Jakarta, CNBC Indonesia – News regarding data from the Central Statistics Agency regarding 10 million young people who have no activities or youth not in education, employment, and training (NEET) is attracting quite a lot of attention. Apart from that, news regarding the cost of the Single Tuition Fee (UKT) is always increasing.
The Directorate General of Higher Education, Research and Technology of the Ministry of Education and Culture also said that quite a few Gen Z young people are unemployed because they are tired of their job applications being continuously rejected.
When someone has been a NEET for one year or three years, this will cause mental pressure which results in a decrease in self-confidence to continue applying for jobs.

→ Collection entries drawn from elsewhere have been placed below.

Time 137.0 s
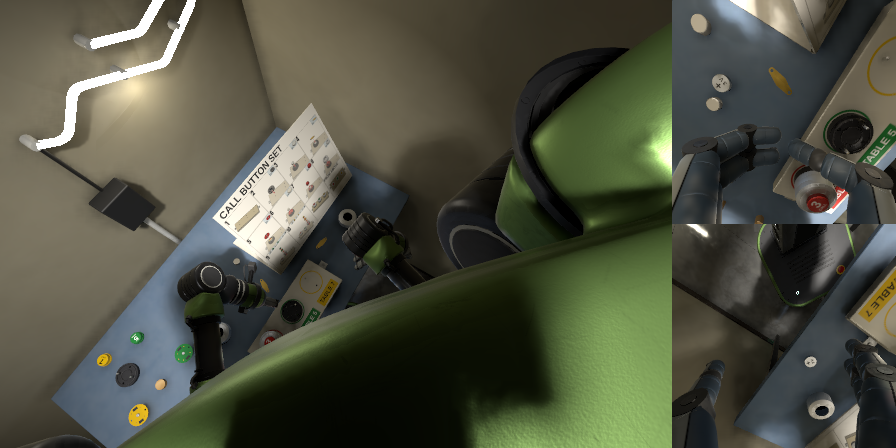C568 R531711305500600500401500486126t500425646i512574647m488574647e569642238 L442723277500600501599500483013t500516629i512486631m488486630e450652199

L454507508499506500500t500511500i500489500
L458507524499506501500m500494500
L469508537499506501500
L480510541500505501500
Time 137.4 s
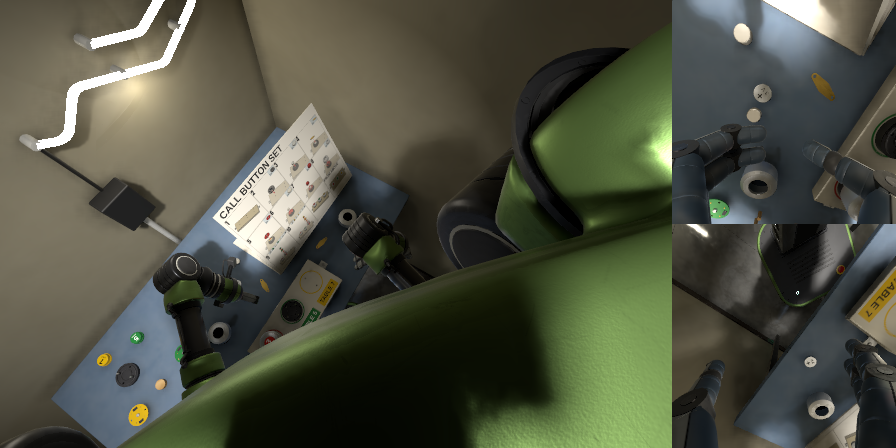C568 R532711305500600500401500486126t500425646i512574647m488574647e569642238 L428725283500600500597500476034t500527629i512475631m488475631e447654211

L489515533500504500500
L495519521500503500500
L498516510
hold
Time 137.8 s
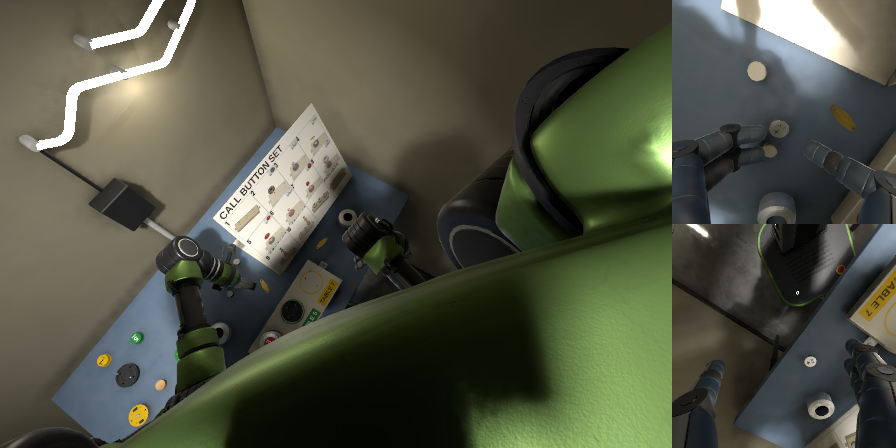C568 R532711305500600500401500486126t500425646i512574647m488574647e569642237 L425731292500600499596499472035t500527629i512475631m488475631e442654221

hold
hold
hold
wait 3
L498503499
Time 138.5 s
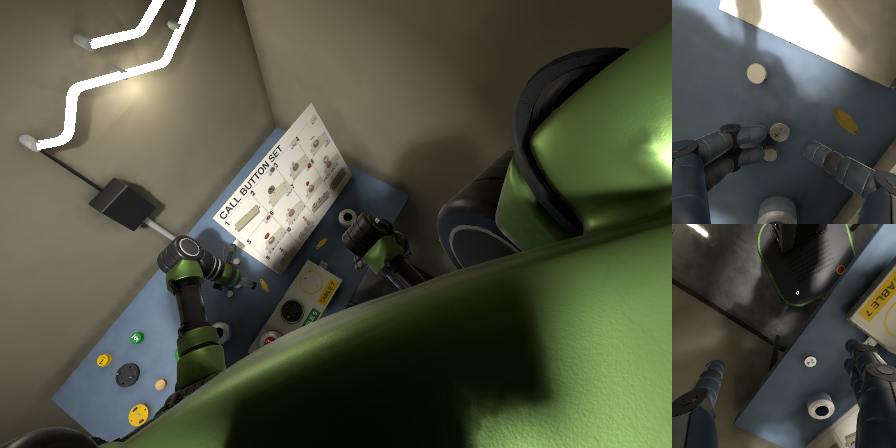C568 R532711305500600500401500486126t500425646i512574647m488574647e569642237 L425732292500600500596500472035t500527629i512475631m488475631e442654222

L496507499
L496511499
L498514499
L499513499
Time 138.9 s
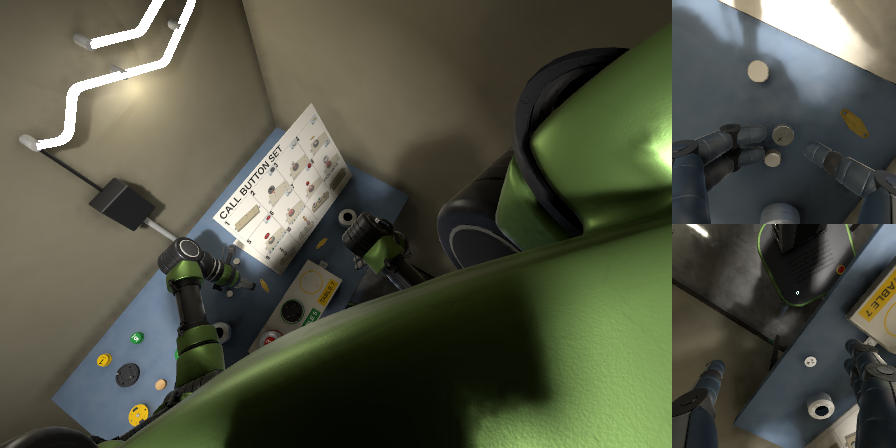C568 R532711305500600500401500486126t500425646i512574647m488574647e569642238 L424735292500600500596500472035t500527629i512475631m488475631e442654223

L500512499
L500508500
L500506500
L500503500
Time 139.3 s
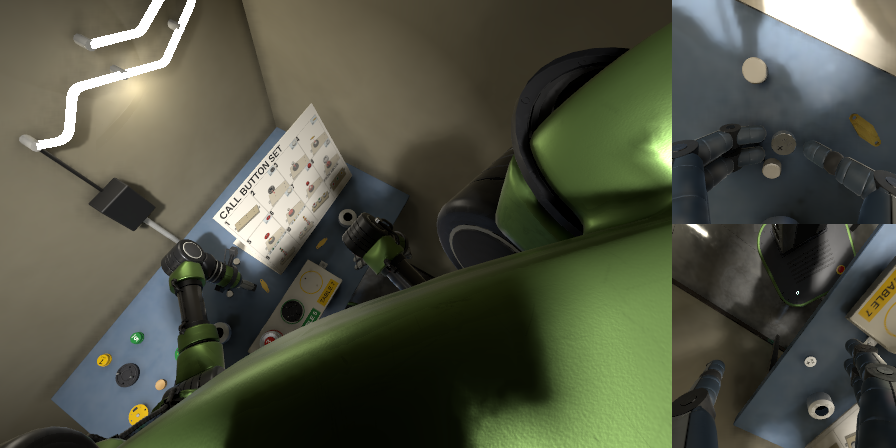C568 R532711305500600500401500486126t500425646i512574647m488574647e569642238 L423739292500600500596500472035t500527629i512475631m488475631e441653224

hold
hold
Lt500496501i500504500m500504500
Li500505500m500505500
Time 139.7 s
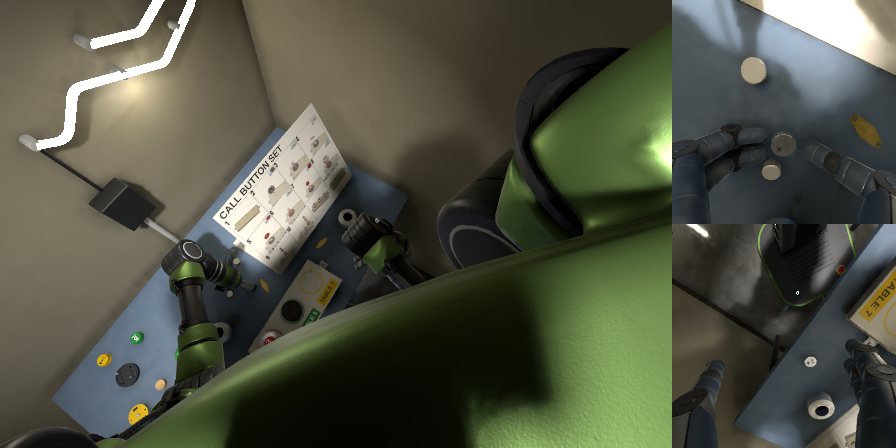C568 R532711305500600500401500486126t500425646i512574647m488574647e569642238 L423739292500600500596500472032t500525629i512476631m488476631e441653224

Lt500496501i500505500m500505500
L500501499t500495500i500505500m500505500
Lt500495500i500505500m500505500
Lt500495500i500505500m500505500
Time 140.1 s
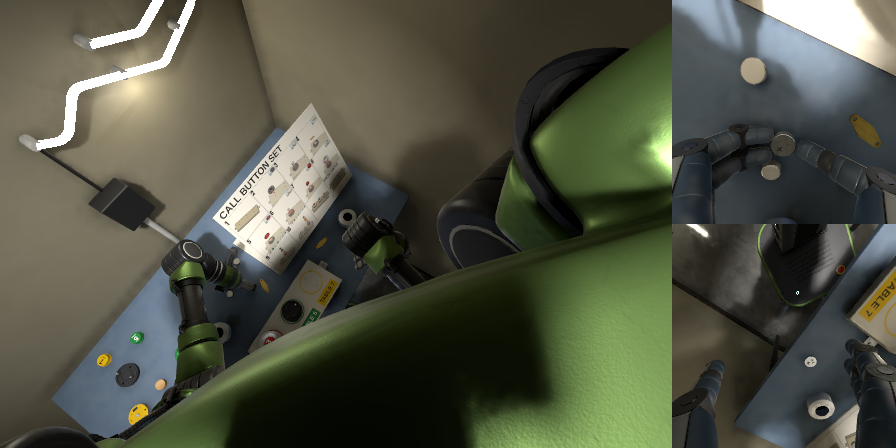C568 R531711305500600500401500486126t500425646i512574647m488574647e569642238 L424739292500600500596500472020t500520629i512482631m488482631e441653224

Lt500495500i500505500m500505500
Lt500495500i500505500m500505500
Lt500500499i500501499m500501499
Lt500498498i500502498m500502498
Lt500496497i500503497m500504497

Of course, this could result in new problems when they finally join the workforce. Poor motivation can certainly affect the continuation of their career in the future, and when they have children, it is not impossible that they will find it difficult to deal with inflation in their child's education costs.
For those of you who already have children, of course you don't want your children to have difficulty getting a higher education because of their parents' financial conditions, as well as becoming unemployed in the future. Therefore, do these four things right now.
Encourage children to learn financial planning
Financial planning is something that is not taught in school, but it can certainly help someone understand their life goals both in the short and long term. Starting from how they prepare themselves to enter each stage of life to developing wealth.
By understanding financial planning, your child will be able to draw a picture of your plans for the future.
Emphasize them to continue to upgrade their knowledge
Receiving income is certainly not limited to being an employee at a company and receiving a salary, holiday allowances and bonuses from the workplace. Income can be obtained from various things, such as business or freelance work.
However, to be able to get this, someone must have sufficient knowledge to be able to compete.
Encourage your child to expand their skills into various fields, so that they can take advantage of all the opportunities that exist in the future.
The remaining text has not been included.